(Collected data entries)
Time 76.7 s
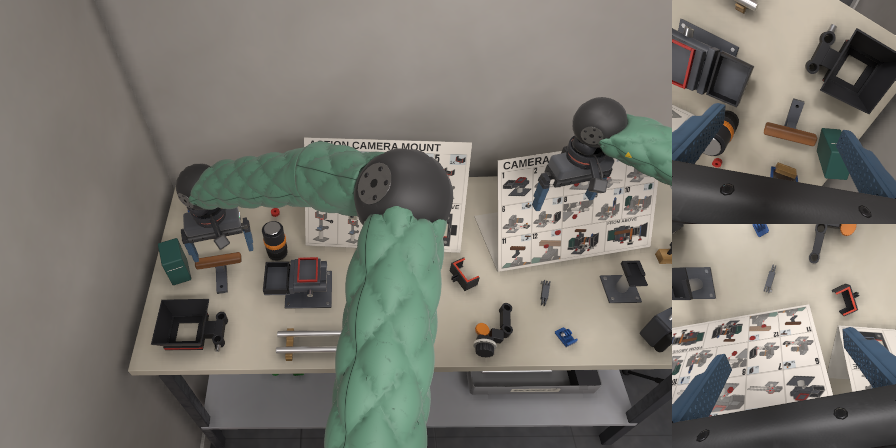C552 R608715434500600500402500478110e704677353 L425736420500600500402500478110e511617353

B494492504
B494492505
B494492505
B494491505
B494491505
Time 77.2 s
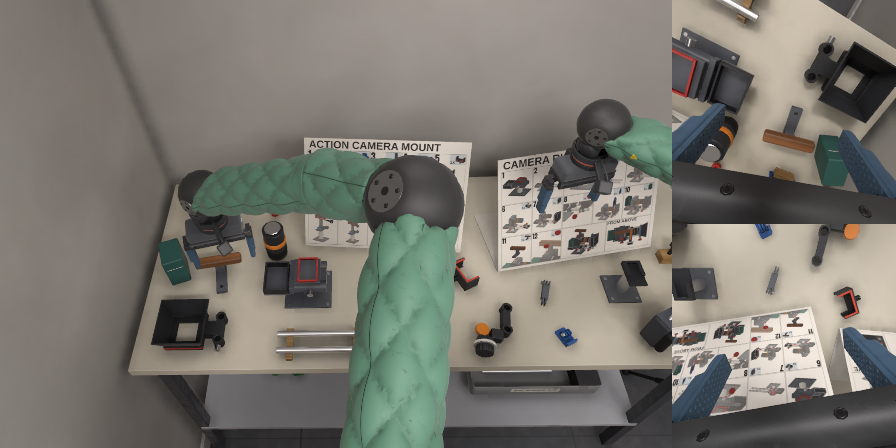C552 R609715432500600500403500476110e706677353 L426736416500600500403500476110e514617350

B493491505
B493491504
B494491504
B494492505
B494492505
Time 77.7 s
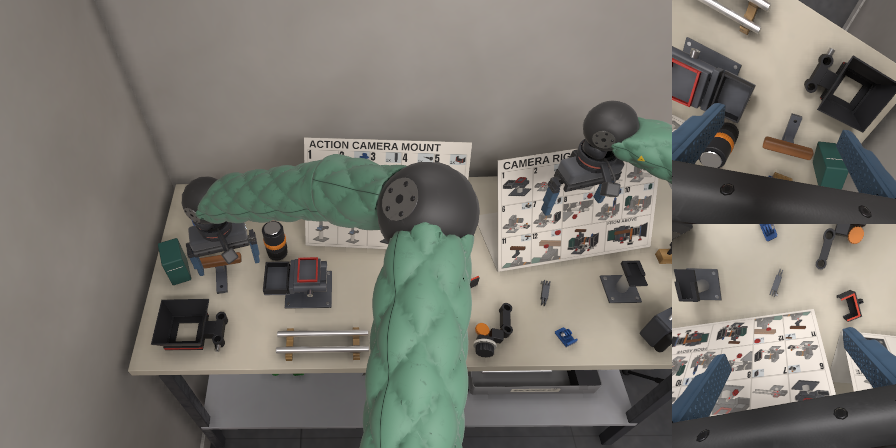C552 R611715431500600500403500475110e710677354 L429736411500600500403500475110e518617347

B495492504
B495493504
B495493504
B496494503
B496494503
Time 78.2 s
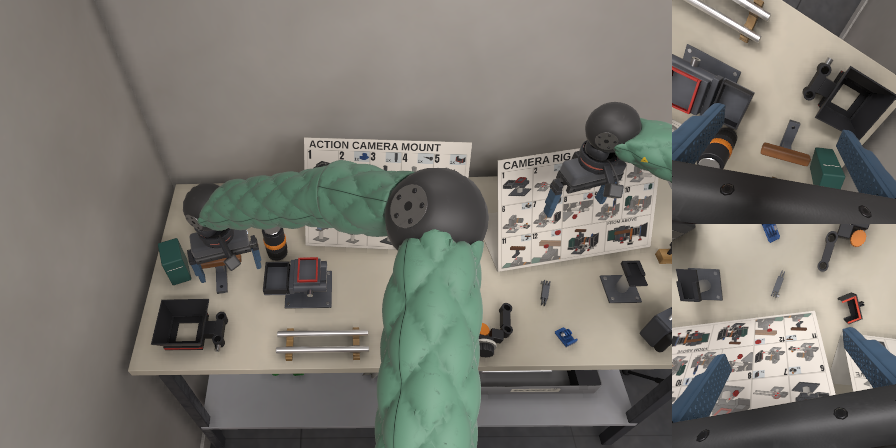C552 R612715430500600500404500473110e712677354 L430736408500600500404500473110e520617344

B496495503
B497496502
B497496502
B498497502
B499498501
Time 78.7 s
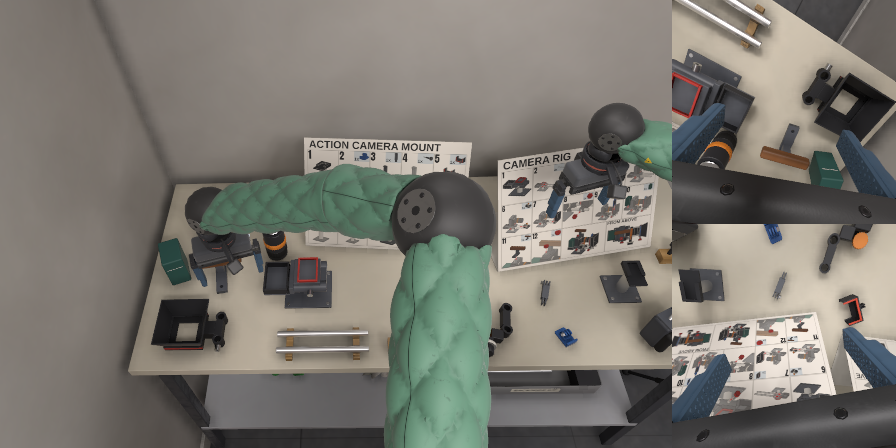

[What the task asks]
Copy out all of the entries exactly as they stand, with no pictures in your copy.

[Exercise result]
Time 76.7 s
C552 R608715434500600500402500478110e704677353 L425736420500600500402500478110e511617353

B494492504
B494492505
B494492505
B494491505
B494491505
Time 77.2 s
C552 R609715432500600500403500476110e706677353 L426736416500600500403500476110e514617350

B493491505
B493491504
B494491504
B494492505
B494492505
Time 77.7 s
C552 R611715431500600500403500475110e710677354 L429736411500600500403500475110e518617347

B495492504
B495493504
B495493504
B496494503
B496494503
Time 78.2 s
C552 R612715430500600500404500473110e712677354 L430736408500600500404500473110e520617344

B496495503
B497496502
B497496502
B498497502
B499498501
Time 78.7 s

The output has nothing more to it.